Find duplicates (read-only)

This uses Drive’s md5Checksum, which typically exists for uploaded binary files (photos, videos, PDFs, zips, etc.). Many Google Docs formats won’t have an MD5.

python3 gdrive_cleanup.py duplicates --show 20 --show-per-group 10

It also writes a review file by default:

  • gdrive-plan-<timestamp>.json

Trash selected files (carefully)

  1. Create a small JSON containing the IDs you want to trash:
{
  "fileIds": [
    "FILE_ID_1",
    "FILE_ID_2"
  ]
}
  1. Dry-run first (no changes):
python3 gdrive_cleanup.py trash --ids-json ids_to_trash.json --confirm "TRASH 2 FILES"
  1. Apply (moves items to Trash):
python3 gdrive_cleanup.py trash --ids-json ids_to_trash.json --confirm "TRASH 2 FILES" --apply

Trash by search (example: delete all “pgoto”)

If you meant “delete everything matching pgoto”, this command will move matching items to Trash (not permanent delete).

  1. Dry-run to see what would be trashed (prints the required confirmation string):
python3 gdrive_cleanup.py trash-query --name-contains pgoto --show 50 --ids-out pgoto_ids.json
  1. Re-run with the exact confirm string it prints and --apply:
python3 gdrive_cleanup.py trash-query --name-contains pgoto --confirm "TRASH <n> FILES" --apply

Optional filtering with Drive queries

All commands accept --query, which is passed to Drive’s files.list(q=...). Examples:

  • Only items in a folder:
    • --query "'<FOLDER_ID>' in parents"
  • Only PDFs:
    • --query "mimeType='application/pdf'"
  • Only large files (note: size is bytes):
    • --query "size > 1073741824"

Notes / gotchas

  • This tool includes “Shared drives” results as well (supportsAllDrives=true). If you don’t have permission to trash an item, it will fail and be reported.
  • The token cache (token.json) and OAuth secrets (credentials.json) are ignored by git via .gitignore.

Dropbox → OneDrive import

If you have a Dropbox shared-folder link and want it copied into your OneDrive, use dropbox_to_onedrive.py.

OneDrive setup (Microsoft Graph)

  1. In Azure Portal → App registrationsNew registration
    • Supported account types: pick what matches you (or use “Accounts in any organizational directory and personal Microsoft accounts”)
  2. In the app → Authentication
    • Enable Allow public client flows (device-code login)
  3. In the app → API permissionsMicrosoft GraphDelegated permissions
    • Add: Files.ReadWrite.All
    • Add: User.Read

Then copy the Application (client) ID and set it as an environment variable:

export ONEDRIVE_CLIENT_ID="YOUR_CLIENT_ID"

Run the import

Dry-run (no uploads, just shows what will be uploaded):

python3 dropbox_to_onedrive.py --dropbox-url "<DROPBOX_SHARED_FOLDER_URL>" --dry-run

Upload into a named folder in your OneDrive root:

python3 dropbox_to_onedrive.py --dropbox-url "<DROPBOX_SHARED_FOLDER_URL>" --onedrive-folder "Dropbox Import"

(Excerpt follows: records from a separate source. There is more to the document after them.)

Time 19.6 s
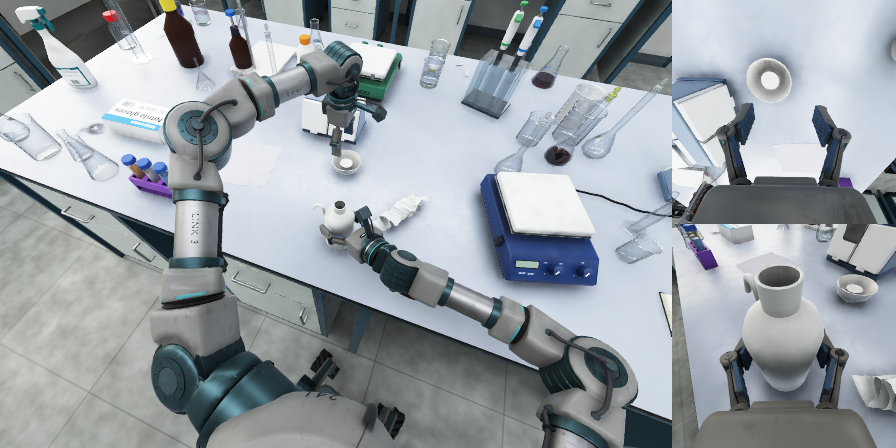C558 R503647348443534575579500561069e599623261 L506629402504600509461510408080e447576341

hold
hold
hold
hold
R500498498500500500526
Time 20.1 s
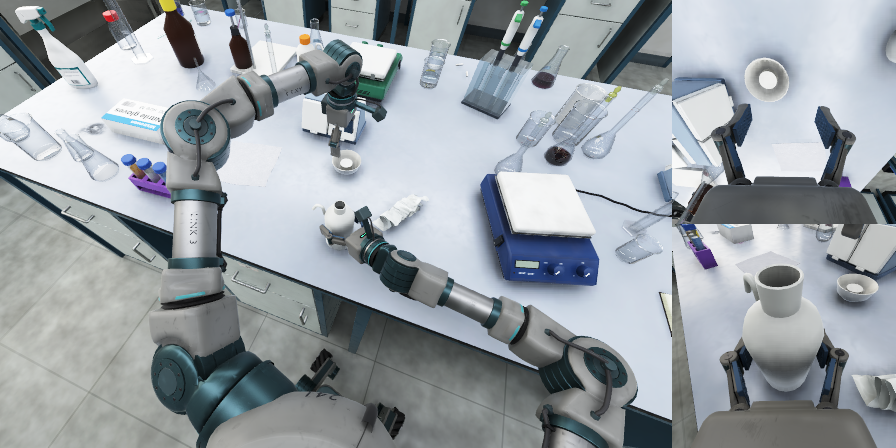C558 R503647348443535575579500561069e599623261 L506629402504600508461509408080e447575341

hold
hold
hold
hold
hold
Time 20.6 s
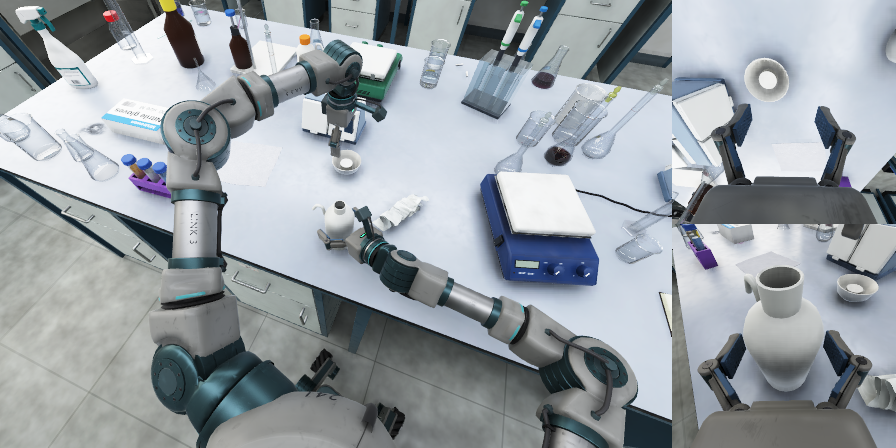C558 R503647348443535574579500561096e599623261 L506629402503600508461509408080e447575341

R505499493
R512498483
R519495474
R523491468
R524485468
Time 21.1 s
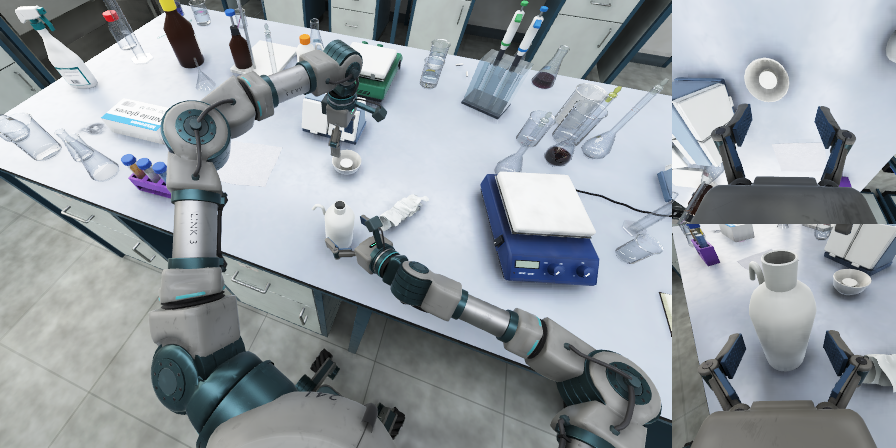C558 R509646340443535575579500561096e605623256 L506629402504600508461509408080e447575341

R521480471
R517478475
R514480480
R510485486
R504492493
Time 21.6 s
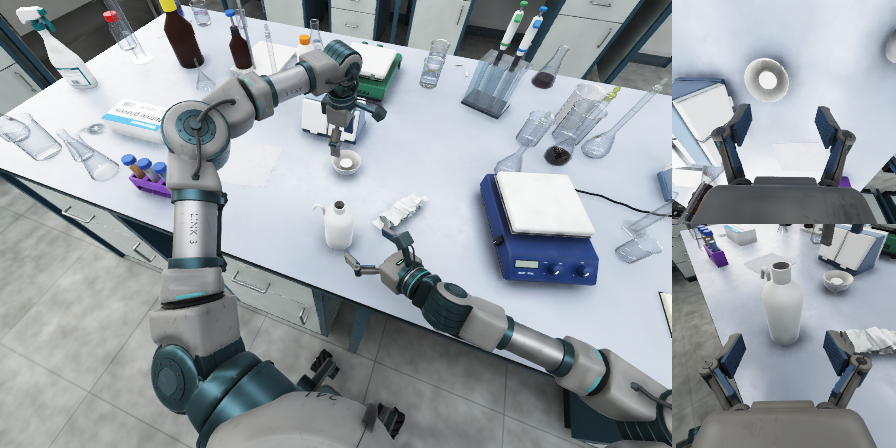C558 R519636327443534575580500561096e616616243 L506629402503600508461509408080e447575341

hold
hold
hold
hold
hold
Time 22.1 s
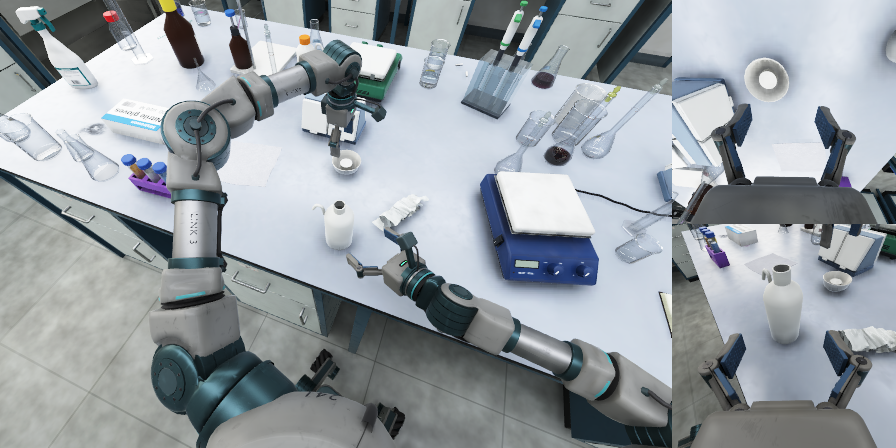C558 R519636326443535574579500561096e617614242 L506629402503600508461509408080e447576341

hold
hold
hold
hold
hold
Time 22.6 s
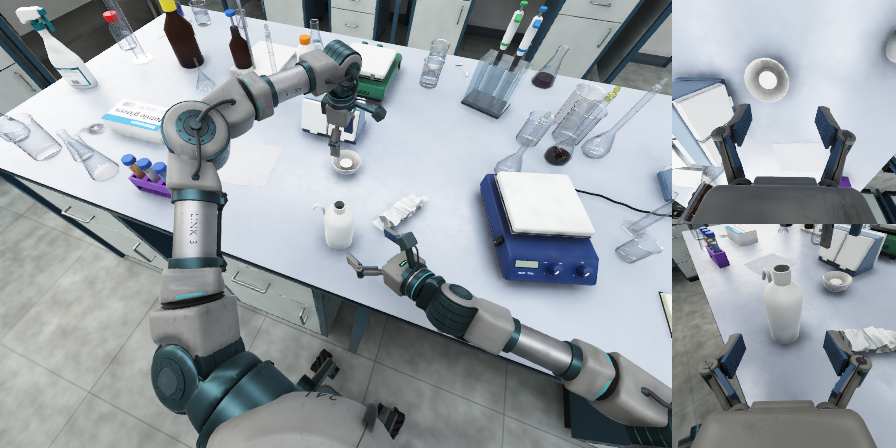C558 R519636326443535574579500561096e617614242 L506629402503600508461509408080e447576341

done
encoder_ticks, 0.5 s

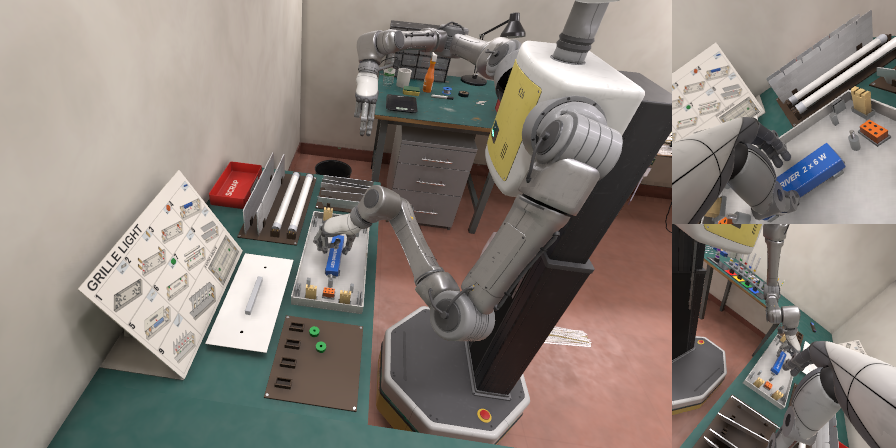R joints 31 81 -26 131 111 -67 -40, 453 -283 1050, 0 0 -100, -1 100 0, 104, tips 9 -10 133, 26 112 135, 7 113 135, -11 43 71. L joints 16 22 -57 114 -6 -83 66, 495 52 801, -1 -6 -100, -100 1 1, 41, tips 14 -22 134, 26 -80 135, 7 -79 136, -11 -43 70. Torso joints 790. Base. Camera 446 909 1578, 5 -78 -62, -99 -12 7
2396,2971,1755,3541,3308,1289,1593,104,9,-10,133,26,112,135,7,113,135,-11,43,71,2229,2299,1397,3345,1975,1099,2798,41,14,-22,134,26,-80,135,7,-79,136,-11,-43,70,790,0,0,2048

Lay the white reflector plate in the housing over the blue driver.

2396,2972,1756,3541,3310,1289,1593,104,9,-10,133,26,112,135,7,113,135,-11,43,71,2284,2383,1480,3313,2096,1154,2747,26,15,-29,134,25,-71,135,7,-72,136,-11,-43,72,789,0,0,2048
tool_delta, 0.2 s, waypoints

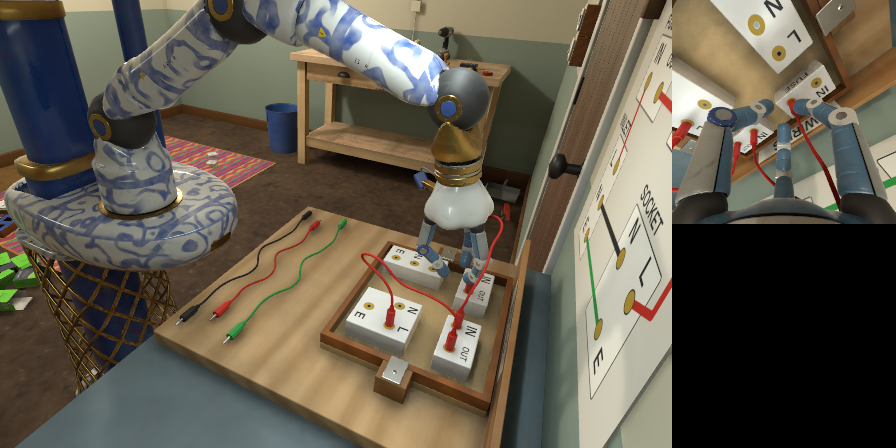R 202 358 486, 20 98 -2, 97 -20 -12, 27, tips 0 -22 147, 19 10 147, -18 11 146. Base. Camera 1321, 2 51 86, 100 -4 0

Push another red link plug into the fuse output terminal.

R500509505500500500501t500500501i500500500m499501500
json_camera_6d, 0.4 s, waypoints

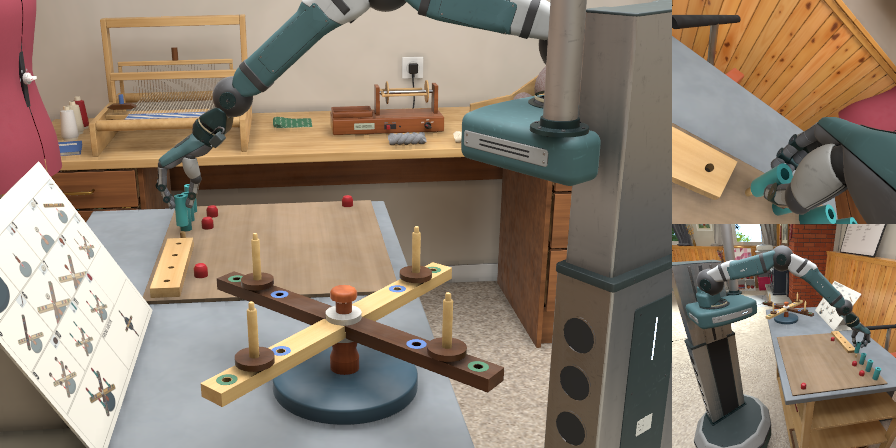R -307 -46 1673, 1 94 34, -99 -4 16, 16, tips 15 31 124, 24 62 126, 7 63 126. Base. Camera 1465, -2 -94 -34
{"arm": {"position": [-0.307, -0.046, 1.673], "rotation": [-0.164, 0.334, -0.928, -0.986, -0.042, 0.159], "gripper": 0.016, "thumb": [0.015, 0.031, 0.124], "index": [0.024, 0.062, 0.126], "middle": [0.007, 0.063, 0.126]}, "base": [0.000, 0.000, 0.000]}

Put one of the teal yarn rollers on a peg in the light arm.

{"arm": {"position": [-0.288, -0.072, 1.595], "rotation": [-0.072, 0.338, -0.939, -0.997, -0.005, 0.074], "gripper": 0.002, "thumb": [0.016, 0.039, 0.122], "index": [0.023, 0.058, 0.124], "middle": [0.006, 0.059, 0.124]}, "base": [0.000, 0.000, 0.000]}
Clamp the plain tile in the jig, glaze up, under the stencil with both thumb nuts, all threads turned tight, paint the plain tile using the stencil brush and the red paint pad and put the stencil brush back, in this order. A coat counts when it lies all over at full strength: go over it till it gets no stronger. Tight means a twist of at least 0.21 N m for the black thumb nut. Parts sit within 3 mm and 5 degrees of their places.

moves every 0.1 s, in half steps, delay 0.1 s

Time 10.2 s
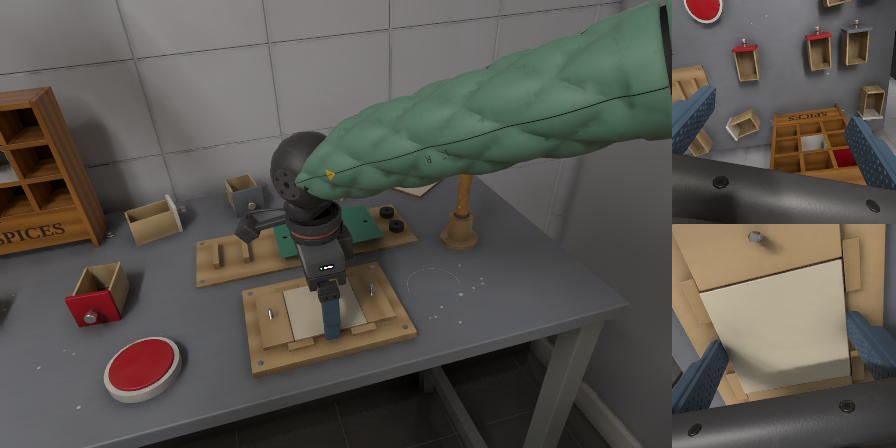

The script will print a device login code and URL the first time; complete that in your browser to authorize OneDrive access.

Optional: run a Windows VM locally (Docker/KVM)

If you need a real Windows environment (for example, to use Windows-only tooling alongside this repo), you can run a local Windows VM using the upstream project dockur/windows:

  • Repo: https://github.com/dockur/windows

Notes:

  • This requires a Linux host with hardware virtualization enabled and access to KVM (/dev/kvm).
  • Follow the upstream README for the current recommended docker run / compose configuration and Windows version/ISO options.